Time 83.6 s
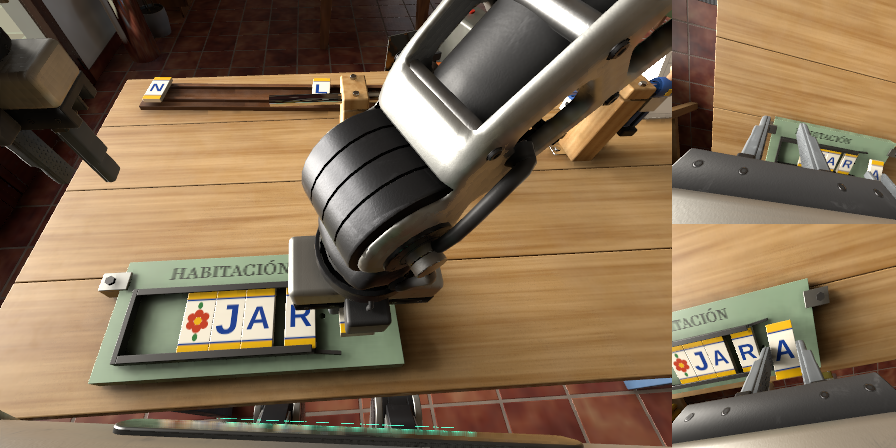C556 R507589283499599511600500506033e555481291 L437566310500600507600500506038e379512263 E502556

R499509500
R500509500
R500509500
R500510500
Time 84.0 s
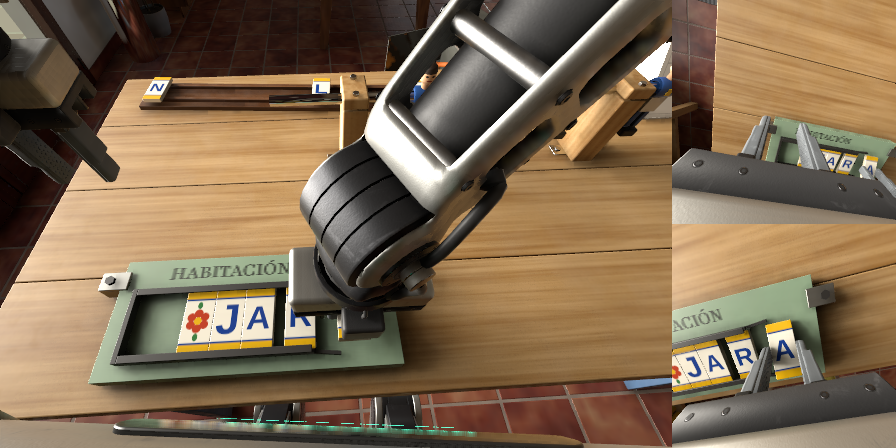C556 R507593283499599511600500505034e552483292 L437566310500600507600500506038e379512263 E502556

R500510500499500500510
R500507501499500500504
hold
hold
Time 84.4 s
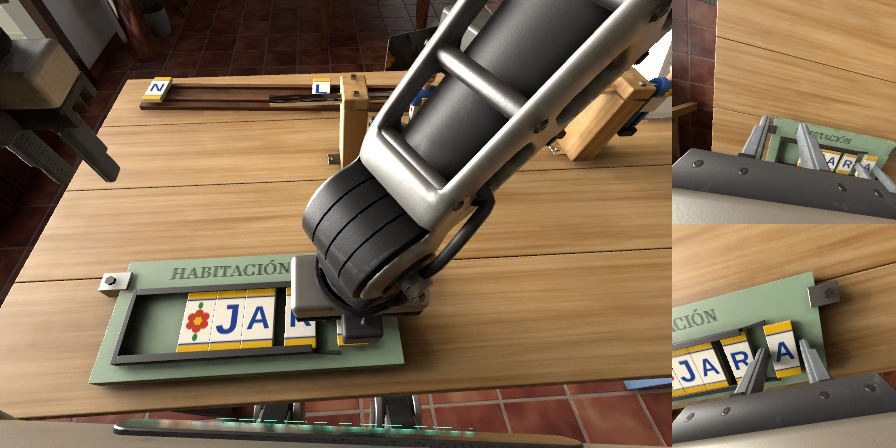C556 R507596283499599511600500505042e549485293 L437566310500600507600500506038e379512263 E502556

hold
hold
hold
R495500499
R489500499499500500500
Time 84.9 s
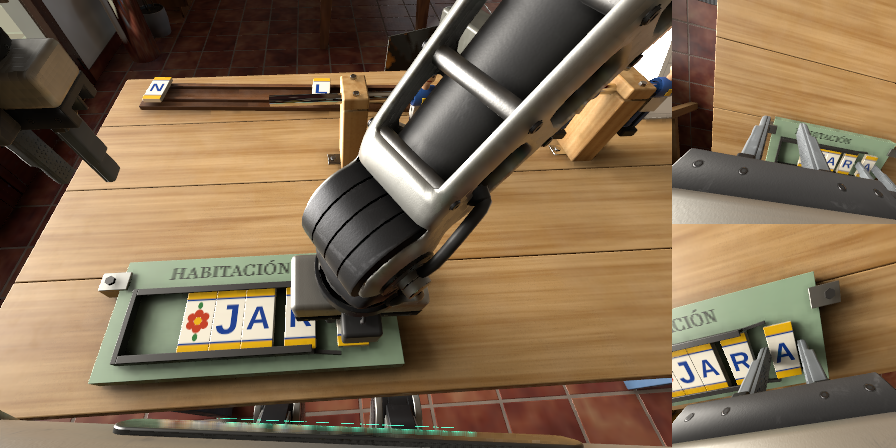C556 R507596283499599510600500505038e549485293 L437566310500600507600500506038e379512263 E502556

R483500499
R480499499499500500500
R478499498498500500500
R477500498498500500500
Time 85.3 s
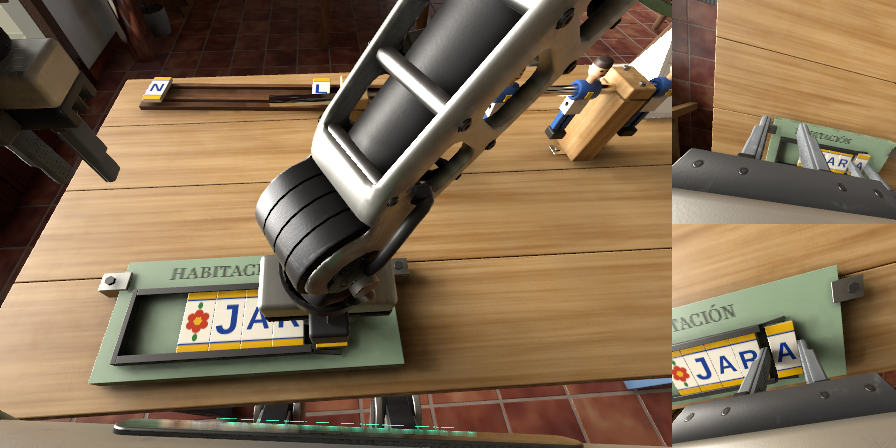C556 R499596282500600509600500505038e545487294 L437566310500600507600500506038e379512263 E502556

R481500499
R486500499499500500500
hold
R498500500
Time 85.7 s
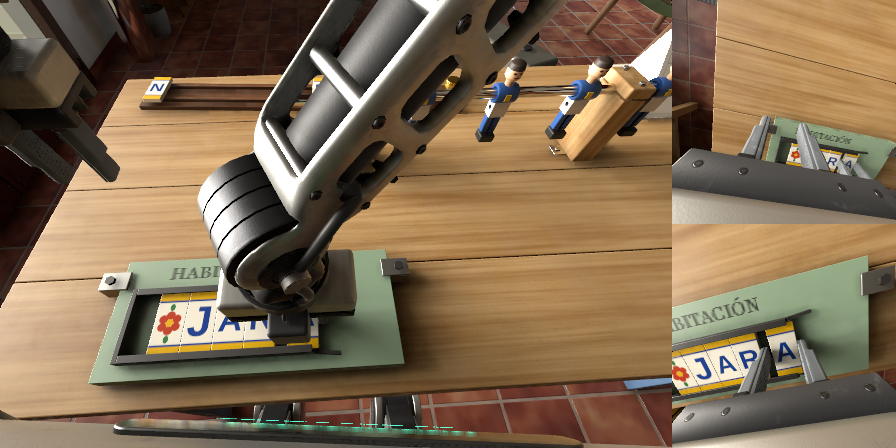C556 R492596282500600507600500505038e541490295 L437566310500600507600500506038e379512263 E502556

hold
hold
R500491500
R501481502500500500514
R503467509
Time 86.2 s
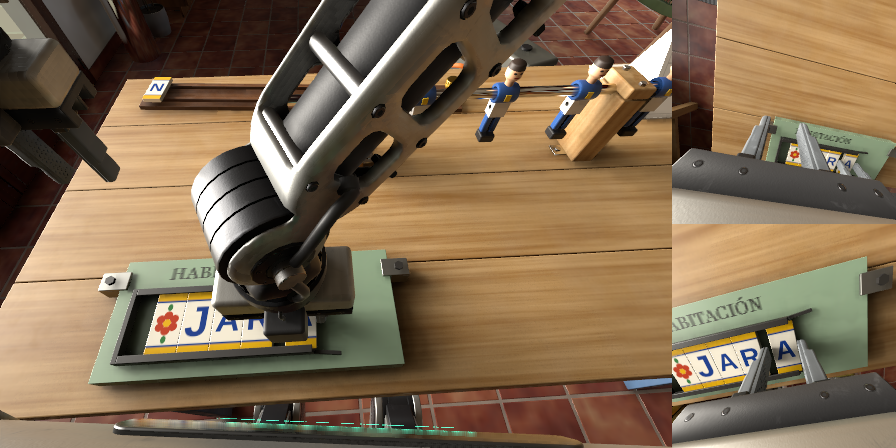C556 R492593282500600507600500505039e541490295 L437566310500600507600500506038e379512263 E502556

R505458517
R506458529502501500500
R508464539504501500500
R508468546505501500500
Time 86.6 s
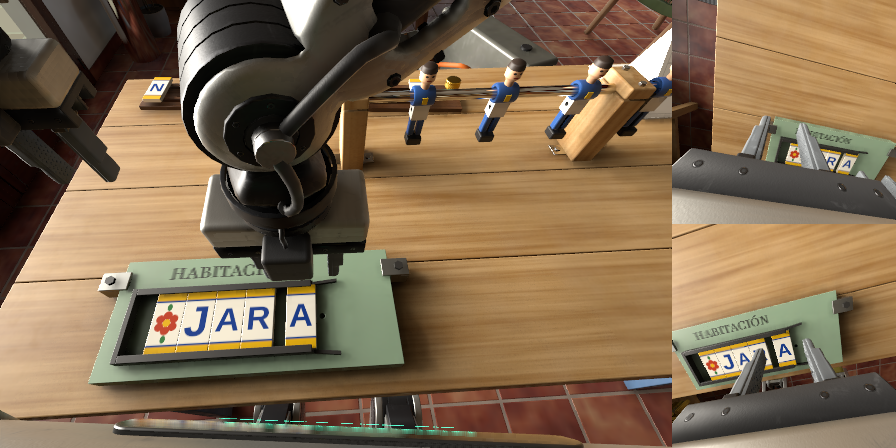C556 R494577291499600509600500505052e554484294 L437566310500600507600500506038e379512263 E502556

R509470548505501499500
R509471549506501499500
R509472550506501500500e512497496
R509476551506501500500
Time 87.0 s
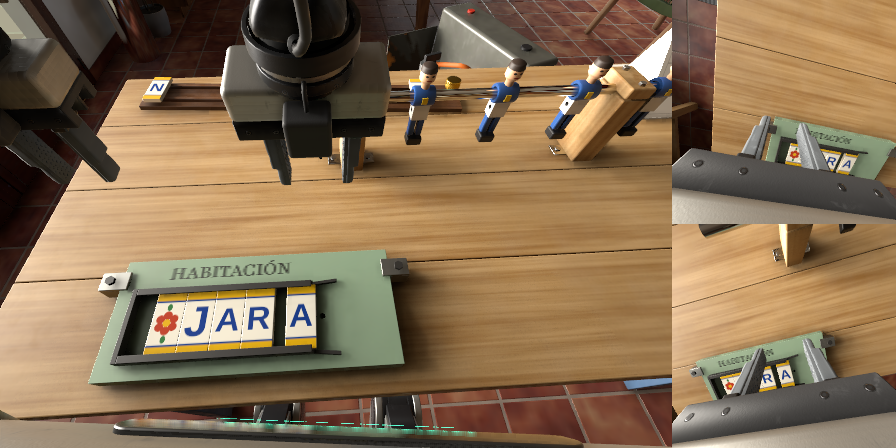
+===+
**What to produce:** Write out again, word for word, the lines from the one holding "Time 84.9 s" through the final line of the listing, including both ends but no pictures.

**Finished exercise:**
Time 84.9 s
C556 R507596283499599510600500505038e549485293 L437566310500600507600500506038e379512263 E502556

R483500499
R480499499499500500500
R478499498498500500500
R477500498498500500500
Time 85.3 s
C556 R499596282500600509600500505038e545487294 L437566310500600507600500506038e379512263 E502556

R481500499
R486500499499500500500
hold
R498500500
Time 85.7 s
C556 R492596282500600507600500505038e541490295 L437566310500600507600500506038e379512263 E502556

hold
hold
R500491500
R501481502500500500514
R503467509
Time 86.2 s
C556 R492593282500600507600500505039e541490295 L437566310500600507600500506038e379512263 E502556

R505458517
R506458529502501500500
R508464539504501500500
R508468546505501500500
Time 86.6 s
C556 R494577291499600509600500505052e554484294 L437566310500600507600500506038e379512263 E502556

R509470548505501499500
R509471549506501499500
R509472550506501500500e512497496
R509476551506501500500
Time 87.0 s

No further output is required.